We next detected NSC differentiation in vitro and in vivo. After cell cycle withdrawal induced by mitomycin C (1 μm), some cultured NSCs differentiated into neurons (8% of NSCs stained with NeuN, NF, or parvalbumin, but none with calbindin), astrocytes (15% stained with GFAP), and oligodendrocytes (1% stained with myelin CNPase), whereas the others remained as progenitor cells (nestin positive or vimentin positive). To establish that the cultured NSCs responded to appropriate cues, we supplemented the mitomycin C-containing culture medium with a conditioned medium from cerebellar slice cultures. In this case, most NSCs lost their progenitor cell markers (nestin negative and vimentin negative) and gained markers for mature neural cells (>40% of NSCs stained with NeuN, NF, parvalbumin, GFAP, or myelin CNPase) or immature neuronal (25% stained with TUC4) or glial (15% stained with AN2) cells. To detect NSC differentiation in vivo, we processed tissue specimens from P14 to P180 mice that had been injected neonatally with NSCs, from neonatally sham-injected mice, and from wild-type controls. Most integrated NSCs were negative for progenitor cell markers (nestin negative and vimentin negative) but were stained positively with immature or mature neural cell markers such as TUC4 (8%), AN2 (48%), NeuN (24%), parvalbumin (3%), and GFAP (1%). None of NSCs was stained with the PN marker (calbindin negative; also see below).
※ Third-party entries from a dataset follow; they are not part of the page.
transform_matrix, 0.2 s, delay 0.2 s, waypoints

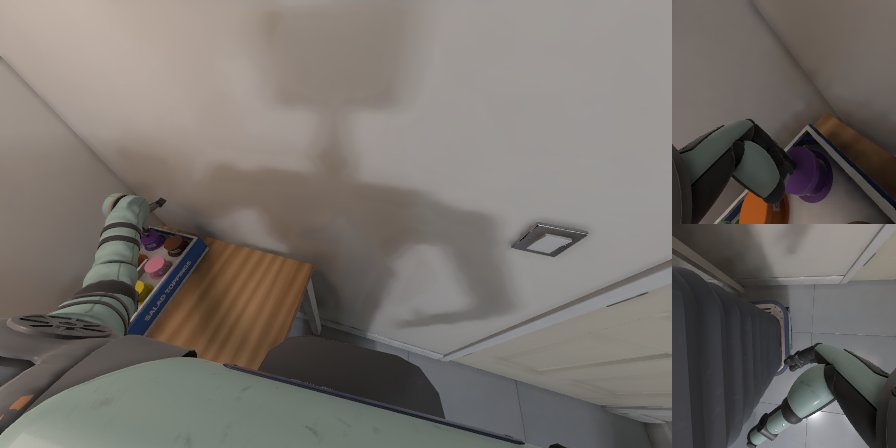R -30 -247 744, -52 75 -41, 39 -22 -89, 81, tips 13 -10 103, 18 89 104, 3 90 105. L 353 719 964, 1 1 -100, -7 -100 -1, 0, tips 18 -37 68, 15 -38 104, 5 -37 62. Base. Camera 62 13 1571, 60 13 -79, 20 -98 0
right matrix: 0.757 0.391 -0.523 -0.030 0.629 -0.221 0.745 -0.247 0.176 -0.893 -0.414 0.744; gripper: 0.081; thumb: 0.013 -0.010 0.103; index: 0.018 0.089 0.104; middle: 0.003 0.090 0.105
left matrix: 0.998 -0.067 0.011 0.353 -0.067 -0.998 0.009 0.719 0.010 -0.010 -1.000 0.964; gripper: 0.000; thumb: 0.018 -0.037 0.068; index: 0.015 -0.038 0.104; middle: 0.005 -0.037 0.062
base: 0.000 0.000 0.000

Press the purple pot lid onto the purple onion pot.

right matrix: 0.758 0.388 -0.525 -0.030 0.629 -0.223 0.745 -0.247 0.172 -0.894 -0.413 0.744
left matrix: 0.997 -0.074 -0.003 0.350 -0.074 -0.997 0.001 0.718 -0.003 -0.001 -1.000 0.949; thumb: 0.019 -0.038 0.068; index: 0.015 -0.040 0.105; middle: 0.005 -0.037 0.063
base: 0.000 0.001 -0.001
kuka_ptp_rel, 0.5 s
NSC transplantation rescues PNs in nr cerebellum
We examined mutant host cerebellar cytoarchitecture in the specimens from P14 to P180 described in the previous paragraph. At P14 the nr cerebellar laminar architecture was still normal (Fig. 1A). However, although cerebella from adult nr mice (P30, P60, P120, and P180) showed normal parvalbumin-positive interneurons in the molecular layer (ML) and normal NeuN-positive granule cells in the internal granular layer (GL) (Fig. 1B), they also showed severe depletion of calbindin-positive PNs in the lateral hemispheres (Fig. 1C). In addition, the nr mutation activated many endogenous astrocytes (GFAP positive) in adult mouse cerebellar cortex and white matter. The paucity of activated microglial cells (CD68 positive) and the restriction of caspase 3 staining to some granule cells in young (P14–P20) and adult nr cerebella indicated that nr PN death might be independent of either microglial activation or caspase 3-mediated apoptosis. These results were consistent with our previous report (Li et al., 2006).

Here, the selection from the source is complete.